Late one night, Sylvie whispered loudly to Jules in the back corner of the room. ‘Vincent sai
d that he didn’t want her to know.’ They both stopped talking when I raised my head slightly.
They left, ostensibly to make coffee. Through the half open door, I saw them standing in the corridor having an animated discussion. They seemed to be at loggerheads. I tried not to look up. They silently disappeared into a meeting room down the corridor, where they remained for ages. When they came back into our meeting room, not a word was said. The secretiveness left me on edge.
We were constantly reminded about being discreet. The meeting room blinds were permanently down. Nobody except for us was allowed to come in, not even the admin staff helping us. The room was always locked when we weren’t in it. That was a strict rule. There was a sign on the door to remind us.
For close to two weeks, I would leave work at two or three in the morning, returning to my hotel room for a shower and five hours’ sleep. Six if I was lucky. Then I was back at the office for another day.
It was mentally gruelling, especially as I was terrified that any mistake might get me fired before the probation period was over. Everyone was too busy to provide much in the way of explanations. Sylvie had made it clear that none of them would waste time answering dumb rookie questions. It was sink or swim. I swam.
‘Does Sylvie not like me, or is she like this to everyone?’ I asked Jules when he joined me on a late-night takeout run the night before our deadline.

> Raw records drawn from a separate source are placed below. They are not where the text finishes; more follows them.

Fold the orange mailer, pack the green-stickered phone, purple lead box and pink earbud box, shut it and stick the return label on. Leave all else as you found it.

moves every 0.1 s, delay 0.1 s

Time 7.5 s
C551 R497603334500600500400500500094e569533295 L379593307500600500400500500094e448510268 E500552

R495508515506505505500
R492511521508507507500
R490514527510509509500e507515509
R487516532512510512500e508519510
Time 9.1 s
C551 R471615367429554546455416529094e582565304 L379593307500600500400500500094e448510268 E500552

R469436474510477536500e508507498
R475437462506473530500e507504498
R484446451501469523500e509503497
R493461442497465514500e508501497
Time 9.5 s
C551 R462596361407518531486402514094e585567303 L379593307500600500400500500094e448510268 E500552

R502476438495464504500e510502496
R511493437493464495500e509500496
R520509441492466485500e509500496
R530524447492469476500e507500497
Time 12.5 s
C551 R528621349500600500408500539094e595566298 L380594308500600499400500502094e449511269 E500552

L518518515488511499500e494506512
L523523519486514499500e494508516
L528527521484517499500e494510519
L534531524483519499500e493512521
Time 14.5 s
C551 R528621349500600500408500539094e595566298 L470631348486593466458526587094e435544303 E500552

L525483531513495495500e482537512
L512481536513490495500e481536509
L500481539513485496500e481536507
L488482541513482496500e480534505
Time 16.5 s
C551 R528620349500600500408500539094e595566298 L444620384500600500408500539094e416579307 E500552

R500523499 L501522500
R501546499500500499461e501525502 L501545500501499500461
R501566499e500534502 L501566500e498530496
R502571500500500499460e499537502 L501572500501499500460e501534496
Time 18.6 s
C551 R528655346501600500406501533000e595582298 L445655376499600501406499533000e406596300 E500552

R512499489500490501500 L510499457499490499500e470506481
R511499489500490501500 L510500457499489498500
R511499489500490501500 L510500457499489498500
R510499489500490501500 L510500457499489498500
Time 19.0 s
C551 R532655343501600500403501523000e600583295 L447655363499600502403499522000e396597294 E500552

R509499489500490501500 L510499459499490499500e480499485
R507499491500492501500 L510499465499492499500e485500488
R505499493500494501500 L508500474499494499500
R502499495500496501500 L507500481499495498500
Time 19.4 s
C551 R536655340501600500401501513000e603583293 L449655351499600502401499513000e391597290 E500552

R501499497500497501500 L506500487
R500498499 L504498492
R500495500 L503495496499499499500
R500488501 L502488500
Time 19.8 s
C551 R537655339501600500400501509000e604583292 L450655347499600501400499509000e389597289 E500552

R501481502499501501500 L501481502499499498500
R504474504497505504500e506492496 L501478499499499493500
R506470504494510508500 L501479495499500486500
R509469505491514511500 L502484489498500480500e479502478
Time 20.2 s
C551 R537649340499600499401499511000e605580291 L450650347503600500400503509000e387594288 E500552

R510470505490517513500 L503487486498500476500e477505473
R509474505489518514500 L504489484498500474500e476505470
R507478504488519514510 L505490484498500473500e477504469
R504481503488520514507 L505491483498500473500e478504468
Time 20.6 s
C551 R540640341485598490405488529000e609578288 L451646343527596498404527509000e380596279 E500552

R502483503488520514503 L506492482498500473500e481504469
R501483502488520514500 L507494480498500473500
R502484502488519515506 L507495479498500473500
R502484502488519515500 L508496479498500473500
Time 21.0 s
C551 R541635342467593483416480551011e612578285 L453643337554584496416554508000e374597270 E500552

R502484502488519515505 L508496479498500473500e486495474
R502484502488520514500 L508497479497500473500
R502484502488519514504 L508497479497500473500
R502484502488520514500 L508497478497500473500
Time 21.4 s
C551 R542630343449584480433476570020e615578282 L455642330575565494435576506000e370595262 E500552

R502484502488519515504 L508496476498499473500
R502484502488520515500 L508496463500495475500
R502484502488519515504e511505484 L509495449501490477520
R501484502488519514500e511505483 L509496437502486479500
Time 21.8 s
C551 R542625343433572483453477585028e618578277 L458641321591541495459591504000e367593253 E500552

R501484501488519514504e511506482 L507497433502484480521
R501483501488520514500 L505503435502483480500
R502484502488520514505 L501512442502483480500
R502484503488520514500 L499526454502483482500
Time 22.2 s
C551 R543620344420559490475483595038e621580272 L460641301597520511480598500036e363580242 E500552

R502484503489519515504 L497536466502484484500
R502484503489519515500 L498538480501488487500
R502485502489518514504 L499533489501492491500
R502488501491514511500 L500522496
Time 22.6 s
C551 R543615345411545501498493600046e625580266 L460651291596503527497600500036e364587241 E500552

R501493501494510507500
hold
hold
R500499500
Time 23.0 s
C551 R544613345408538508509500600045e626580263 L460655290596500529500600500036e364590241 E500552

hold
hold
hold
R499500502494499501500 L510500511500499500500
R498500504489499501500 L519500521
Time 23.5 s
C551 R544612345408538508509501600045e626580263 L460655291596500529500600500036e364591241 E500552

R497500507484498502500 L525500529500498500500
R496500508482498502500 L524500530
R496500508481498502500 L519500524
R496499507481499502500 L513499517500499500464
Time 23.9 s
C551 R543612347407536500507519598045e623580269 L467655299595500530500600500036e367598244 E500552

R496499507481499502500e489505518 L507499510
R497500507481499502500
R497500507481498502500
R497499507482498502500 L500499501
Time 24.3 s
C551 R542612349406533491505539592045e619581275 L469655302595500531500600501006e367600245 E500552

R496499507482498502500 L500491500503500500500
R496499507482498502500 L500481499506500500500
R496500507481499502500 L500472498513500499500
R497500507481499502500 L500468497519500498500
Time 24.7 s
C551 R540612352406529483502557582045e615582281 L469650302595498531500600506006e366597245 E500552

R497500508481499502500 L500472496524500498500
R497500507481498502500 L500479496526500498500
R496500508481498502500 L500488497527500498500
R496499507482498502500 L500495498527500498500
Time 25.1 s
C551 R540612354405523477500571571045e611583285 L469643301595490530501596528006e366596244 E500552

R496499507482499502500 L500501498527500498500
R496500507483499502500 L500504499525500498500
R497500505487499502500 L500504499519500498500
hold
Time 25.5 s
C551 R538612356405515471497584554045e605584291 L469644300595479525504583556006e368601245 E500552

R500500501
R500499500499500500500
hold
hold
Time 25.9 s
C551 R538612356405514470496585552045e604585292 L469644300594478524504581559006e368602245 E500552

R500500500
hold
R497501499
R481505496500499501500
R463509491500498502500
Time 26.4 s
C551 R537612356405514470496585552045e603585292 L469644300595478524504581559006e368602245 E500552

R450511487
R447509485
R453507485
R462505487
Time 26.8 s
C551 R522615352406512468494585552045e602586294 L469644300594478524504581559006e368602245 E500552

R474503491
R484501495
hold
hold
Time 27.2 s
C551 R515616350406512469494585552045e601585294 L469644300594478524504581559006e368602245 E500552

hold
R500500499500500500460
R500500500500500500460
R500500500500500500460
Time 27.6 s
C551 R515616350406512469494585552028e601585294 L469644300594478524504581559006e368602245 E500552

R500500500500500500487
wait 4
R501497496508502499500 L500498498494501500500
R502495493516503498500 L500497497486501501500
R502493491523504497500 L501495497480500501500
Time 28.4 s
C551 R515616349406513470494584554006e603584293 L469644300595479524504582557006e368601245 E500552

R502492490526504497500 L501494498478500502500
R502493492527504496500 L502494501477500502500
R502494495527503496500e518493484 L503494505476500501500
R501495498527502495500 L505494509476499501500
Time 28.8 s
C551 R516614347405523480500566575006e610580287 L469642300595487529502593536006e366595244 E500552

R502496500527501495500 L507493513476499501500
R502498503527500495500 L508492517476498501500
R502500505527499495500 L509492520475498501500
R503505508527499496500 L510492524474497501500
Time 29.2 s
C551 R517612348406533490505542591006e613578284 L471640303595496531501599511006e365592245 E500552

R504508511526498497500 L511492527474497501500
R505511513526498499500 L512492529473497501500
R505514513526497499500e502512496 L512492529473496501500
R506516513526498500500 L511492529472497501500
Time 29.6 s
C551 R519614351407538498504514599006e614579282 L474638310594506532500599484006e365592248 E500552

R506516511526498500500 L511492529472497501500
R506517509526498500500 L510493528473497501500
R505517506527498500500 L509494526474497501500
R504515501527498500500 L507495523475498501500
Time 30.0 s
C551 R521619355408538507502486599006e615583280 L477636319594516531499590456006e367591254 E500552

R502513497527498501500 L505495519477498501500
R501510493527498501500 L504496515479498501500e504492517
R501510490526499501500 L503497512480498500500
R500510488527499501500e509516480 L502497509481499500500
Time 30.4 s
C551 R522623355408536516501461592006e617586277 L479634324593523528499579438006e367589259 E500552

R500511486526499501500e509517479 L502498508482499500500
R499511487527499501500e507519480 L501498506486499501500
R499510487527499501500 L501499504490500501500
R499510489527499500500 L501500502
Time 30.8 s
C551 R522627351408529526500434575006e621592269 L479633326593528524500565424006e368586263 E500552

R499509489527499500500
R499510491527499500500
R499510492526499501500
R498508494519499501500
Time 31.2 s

‘Sylvie is Sylvie,’ said Jules. ‘You’ll get used to her. She’s tough as nails, but that’s probably because of what she’s been through.’
‘What do you mean?’
‘Haven’t you heard of her?’ There was a slightly incredulous note to his voice. ‘She was famous once, a top teenage model. The face of some brand like Miss Dior. You would have seen her face on the cover of magazines. She was cast in a Hollywood movie!’
‘Really, which one?’
‘Oh, I can never remember, but it doesn’t matter. She never made the movie. Sylvie was damaged goods by then. In more ways than one.’